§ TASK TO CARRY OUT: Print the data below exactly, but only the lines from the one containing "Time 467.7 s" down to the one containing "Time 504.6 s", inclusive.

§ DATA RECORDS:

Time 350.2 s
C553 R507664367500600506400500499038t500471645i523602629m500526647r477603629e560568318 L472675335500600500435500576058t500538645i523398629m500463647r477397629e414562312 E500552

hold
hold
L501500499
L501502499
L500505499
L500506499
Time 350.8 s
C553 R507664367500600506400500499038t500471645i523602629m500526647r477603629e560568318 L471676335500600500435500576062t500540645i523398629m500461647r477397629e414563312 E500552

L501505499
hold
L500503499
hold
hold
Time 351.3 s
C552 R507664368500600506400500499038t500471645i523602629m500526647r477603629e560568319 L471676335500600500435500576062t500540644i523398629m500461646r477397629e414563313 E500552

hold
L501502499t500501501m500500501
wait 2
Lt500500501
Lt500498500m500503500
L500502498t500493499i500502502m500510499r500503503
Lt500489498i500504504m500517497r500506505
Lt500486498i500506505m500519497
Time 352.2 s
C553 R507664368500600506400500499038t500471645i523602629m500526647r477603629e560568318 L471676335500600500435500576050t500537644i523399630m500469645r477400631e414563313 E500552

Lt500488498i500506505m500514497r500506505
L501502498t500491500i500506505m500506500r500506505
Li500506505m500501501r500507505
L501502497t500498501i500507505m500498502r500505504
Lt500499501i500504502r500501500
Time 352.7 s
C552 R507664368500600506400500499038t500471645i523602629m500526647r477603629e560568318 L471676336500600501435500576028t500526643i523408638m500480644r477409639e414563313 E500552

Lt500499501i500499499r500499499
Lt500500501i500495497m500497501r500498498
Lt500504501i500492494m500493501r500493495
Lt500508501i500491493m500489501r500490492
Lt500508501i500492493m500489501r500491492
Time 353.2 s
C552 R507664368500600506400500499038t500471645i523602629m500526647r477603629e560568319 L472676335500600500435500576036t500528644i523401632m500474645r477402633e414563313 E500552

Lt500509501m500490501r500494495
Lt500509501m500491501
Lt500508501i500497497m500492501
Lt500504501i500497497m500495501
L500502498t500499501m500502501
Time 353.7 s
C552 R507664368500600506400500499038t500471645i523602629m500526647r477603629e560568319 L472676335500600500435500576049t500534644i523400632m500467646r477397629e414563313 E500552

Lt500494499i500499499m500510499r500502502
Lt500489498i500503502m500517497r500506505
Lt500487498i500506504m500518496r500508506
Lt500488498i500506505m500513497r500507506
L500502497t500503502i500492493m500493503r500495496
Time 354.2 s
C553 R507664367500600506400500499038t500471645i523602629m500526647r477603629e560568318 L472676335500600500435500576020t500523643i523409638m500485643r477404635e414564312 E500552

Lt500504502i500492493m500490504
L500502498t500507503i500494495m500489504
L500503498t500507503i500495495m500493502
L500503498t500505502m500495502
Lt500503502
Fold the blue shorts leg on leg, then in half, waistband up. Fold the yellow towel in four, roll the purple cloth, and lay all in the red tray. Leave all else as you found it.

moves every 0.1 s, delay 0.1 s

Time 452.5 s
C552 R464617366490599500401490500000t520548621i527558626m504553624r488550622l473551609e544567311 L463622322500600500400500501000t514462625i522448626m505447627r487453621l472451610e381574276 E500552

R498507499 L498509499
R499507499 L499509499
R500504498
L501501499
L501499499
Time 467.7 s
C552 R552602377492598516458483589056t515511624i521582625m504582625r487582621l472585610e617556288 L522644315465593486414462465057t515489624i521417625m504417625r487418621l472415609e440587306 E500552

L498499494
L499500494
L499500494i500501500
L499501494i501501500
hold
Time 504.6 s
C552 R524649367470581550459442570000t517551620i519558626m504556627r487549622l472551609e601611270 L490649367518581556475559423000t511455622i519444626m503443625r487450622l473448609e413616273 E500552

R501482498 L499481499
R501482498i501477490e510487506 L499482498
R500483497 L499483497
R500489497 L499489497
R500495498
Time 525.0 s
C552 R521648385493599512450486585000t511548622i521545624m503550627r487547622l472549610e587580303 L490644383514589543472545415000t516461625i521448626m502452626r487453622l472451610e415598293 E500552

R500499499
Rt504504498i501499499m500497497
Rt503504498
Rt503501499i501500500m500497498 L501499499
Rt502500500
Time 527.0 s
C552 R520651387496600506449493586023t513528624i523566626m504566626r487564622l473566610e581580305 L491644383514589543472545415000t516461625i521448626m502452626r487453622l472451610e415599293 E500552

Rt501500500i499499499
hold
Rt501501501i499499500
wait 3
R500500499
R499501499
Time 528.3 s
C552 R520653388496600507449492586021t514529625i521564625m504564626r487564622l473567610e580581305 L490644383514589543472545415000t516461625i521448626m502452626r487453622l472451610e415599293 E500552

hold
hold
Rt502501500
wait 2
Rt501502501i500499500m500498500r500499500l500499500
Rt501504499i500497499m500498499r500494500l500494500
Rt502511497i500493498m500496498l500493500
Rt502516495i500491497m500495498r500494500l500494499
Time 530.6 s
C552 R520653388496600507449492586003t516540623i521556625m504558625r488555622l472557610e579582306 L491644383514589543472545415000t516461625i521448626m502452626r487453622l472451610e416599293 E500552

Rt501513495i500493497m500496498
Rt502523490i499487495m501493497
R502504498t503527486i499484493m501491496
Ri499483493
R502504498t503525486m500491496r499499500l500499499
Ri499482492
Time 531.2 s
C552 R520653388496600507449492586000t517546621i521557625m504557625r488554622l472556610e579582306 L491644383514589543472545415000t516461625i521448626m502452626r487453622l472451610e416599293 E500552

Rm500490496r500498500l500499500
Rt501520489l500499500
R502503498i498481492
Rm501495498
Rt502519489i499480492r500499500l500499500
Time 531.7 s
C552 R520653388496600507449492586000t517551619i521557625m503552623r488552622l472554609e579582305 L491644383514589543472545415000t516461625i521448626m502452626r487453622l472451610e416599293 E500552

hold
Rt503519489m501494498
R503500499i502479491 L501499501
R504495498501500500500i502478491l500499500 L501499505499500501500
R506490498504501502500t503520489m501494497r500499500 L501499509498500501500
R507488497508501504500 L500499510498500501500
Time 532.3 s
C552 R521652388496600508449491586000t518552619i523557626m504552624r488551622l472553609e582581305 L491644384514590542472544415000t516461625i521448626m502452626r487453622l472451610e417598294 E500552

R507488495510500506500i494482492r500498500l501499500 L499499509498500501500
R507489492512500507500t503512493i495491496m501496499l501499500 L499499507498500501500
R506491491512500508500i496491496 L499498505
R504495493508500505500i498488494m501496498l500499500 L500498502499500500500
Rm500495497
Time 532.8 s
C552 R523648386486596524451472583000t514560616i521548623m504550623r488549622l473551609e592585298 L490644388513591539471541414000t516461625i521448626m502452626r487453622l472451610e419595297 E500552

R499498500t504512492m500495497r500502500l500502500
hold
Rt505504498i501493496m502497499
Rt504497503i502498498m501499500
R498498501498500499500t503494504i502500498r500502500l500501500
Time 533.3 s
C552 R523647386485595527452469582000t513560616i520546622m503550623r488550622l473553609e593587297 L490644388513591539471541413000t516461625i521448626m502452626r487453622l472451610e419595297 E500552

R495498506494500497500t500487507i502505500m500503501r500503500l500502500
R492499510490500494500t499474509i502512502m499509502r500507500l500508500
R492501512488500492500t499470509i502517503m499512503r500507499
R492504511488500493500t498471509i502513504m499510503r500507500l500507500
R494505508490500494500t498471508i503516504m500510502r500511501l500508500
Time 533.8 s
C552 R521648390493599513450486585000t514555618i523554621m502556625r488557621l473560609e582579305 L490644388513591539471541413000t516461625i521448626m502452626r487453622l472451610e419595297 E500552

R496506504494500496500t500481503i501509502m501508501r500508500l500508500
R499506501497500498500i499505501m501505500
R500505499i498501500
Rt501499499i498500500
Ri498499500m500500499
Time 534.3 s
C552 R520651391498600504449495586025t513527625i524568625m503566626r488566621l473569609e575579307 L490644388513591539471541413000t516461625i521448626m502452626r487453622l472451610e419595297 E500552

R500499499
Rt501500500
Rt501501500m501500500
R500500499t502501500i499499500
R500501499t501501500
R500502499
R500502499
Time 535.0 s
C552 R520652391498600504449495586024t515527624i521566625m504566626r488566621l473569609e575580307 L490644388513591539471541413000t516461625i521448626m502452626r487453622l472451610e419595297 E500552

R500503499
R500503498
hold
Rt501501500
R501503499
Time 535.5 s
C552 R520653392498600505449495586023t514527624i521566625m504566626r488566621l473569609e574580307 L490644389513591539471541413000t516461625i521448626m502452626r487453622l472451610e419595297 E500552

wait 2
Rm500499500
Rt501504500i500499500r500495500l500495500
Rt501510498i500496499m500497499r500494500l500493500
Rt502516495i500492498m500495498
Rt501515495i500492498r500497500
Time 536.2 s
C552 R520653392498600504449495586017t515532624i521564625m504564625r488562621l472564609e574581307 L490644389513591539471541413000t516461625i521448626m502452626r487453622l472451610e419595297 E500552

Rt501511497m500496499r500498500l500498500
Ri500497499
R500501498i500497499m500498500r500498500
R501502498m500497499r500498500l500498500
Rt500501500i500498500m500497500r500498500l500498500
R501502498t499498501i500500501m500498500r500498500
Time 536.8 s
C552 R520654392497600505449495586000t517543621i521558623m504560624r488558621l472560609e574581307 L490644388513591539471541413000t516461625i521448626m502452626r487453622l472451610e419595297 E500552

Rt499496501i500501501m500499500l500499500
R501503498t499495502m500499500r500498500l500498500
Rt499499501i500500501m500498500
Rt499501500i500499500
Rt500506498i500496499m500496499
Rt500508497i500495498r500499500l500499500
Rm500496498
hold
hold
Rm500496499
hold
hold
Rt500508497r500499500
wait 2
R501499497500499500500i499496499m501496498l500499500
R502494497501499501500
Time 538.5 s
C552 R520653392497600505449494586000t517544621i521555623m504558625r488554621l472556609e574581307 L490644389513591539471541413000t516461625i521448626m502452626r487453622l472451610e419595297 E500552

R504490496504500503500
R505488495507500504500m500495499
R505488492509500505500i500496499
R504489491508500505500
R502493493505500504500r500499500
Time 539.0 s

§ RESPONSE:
Time 467.7 s
C552 R552602377492598516458483589056t515511624i521582625m504582625r487582621l472585610e617556288 L522644315465593486414462465057t515489624i521417625m504417625r487418621l472415609e440587306 E500552

L498499494
L499500494
L499500494i500501500
L499501494i501501500
hold
Time 504.6 s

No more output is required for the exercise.